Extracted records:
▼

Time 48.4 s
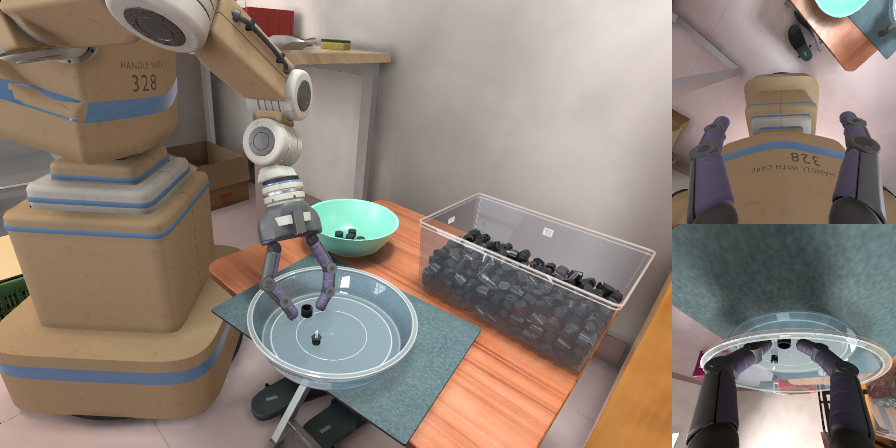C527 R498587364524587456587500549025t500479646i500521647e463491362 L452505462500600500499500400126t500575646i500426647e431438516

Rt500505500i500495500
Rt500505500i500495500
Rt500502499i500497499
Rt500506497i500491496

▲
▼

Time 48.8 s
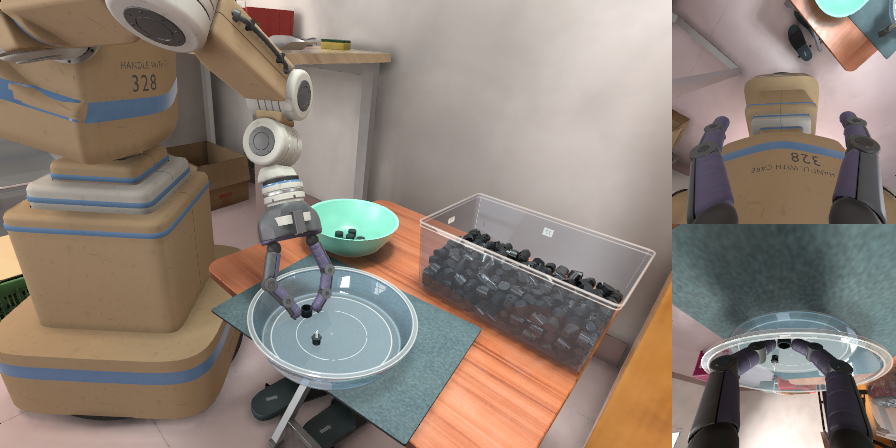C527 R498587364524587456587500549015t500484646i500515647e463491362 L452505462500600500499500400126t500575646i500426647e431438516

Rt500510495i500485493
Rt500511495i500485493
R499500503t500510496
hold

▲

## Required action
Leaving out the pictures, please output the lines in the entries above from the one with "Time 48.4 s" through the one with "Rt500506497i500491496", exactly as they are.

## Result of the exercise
Time 48.4 s
C527 R498587364524587456587500549025t500479646i500521647e463491362 L452505462500600500499500400126t500575646i500426647e431438516

Rt500505500i500495500
Rt500505500i500495500
Rt500502499i500497499
Rt500506497i500491496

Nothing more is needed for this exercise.